Pepsistuff/Amazon music download reviews

I will admit right here, right now, that I fell subject to the whole PepsiStuff promotion! Here's the thing, I didn't pay a dime for the points. It was all legal, don't worry, don't worry. I'm cheap, but not THAT cheap. In my fury of collecting these priceless nuggets of digital musical tidbits, I found some good tracks, and some that I wish I would have left out. There were quite a few that I knew I wanted before I pressed "Save" to the computer and others that were just a complete stab in the dark. SO, in keeping with the spirit of this blog - here goes a few reviews of the tracks I downloaded.
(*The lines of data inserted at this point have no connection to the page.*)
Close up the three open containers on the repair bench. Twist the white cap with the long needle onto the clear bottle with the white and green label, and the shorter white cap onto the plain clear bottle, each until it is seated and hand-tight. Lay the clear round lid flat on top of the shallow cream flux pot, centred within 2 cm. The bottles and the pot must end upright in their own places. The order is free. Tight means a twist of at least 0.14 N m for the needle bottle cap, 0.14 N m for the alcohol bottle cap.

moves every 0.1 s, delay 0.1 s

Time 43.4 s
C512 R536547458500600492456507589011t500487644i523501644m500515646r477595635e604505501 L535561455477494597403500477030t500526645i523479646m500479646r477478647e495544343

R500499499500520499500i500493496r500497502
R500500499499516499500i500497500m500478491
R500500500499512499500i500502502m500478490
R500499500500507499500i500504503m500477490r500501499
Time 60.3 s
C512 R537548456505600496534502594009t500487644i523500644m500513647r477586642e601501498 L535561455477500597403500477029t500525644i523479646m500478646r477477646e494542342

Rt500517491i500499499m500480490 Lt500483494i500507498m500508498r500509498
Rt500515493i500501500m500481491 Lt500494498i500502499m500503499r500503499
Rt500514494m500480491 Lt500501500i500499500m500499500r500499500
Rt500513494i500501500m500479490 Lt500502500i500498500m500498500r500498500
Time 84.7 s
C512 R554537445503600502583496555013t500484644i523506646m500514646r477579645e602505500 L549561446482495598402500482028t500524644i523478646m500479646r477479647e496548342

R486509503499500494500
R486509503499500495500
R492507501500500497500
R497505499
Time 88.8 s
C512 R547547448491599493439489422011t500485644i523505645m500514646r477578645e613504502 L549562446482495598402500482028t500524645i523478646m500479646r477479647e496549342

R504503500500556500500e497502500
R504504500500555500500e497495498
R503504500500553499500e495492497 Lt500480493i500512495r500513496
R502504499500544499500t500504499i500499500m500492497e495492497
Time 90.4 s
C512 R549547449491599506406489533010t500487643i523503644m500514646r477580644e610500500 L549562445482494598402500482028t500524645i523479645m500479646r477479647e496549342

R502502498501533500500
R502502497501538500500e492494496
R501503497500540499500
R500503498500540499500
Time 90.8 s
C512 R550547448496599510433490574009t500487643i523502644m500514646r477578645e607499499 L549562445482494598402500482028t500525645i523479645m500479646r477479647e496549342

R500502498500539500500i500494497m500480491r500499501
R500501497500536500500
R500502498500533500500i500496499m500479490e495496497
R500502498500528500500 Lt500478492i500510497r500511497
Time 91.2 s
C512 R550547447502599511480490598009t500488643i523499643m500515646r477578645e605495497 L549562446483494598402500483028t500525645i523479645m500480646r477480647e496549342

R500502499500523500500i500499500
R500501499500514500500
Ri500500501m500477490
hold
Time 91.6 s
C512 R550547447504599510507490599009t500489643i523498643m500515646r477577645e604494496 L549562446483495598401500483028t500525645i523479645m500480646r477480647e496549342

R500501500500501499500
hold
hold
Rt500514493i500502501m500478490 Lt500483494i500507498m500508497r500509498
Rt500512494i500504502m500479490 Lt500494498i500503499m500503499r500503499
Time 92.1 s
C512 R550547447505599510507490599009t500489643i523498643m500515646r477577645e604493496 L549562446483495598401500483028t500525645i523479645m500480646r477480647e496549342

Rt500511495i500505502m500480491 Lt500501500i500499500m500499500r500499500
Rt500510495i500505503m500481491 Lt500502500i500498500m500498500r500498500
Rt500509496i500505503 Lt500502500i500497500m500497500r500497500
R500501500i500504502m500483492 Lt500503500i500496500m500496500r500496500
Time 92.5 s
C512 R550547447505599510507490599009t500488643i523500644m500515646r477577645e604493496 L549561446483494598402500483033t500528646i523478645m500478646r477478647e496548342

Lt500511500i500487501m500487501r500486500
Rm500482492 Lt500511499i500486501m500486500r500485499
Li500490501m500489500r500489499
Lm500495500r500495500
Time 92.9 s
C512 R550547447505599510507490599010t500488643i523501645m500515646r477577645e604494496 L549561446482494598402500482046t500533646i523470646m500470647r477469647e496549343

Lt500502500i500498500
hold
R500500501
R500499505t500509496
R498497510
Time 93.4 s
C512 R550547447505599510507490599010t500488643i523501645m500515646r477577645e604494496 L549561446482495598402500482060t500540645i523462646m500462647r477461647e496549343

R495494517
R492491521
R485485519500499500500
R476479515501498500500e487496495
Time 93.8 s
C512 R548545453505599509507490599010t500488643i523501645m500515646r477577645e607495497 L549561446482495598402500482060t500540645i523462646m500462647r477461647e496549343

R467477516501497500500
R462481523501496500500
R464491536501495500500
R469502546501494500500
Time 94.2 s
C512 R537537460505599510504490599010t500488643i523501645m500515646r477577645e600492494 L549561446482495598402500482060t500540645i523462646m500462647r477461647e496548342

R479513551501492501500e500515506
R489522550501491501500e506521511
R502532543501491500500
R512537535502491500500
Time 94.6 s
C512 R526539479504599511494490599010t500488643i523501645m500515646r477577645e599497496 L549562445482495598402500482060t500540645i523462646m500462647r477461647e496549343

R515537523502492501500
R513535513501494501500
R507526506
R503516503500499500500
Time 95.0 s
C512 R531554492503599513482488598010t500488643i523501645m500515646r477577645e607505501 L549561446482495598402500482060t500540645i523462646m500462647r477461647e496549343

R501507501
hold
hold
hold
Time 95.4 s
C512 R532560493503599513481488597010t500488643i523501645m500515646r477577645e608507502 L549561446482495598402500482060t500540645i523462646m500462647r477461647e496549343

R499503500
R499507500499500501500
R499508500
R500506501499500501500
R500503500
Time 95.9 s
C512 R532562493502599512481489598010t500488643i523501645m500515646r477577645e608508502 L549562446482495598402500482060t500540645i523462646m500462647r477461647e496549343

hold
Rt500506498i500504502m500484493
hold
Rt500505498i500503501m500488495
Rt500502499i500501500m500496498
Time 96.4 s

1. The Hop - by Radio Citizen (album: Berlin Serengeti): This bouncy little morsel hit my audio canals from the great website called Pandora. Not to get too bogged down in hyperbole, but this is just a fun song. The jazzy vocals give a smoky, R&B vibe with the distorted, dropping organ melody driving the tune with turntable beats riding shotgun. I am always excited when I hear a song that grabs my attention, gets my head bobbing, and keeps me pushing replay just to hear the different nuances over and over again. Of all the downloads I scored from Amazon.com, I'd have to places this one square on top.

Rating: 5 out of 5

2. Love Song - Lily Cushman Culhane (album: One): Here is one of those songs that sounds like it has a lot of possibility. It starts out with some cool minimalistic jazz piano loops formulating a nice experimental sound. It flows into a cool chorus section and then morphs into a sweet dub guitar pushing the melody along. All of this flows well until a minute and a half is left and the song seems to lose its focus. "Yes, this is my love song" gets stuck on repeat which leads to a pretentious ending. I can handle the song, but my wife on the other hand just despises it. Would I recommend it? If it was just the first half, then Yes. But here is what I'll say - if you like cool experimental trip-hop, then take this little tune for a spin. If overbearing repetition chafes your hide, then don't even bother.

Rating: 2.5 out of 5

3. Hayling - FC Kahuna: I know some of you are probably chuckling at me for speaking about how repetition and techno do not go together... well, in the previous review I'm speaking about one song.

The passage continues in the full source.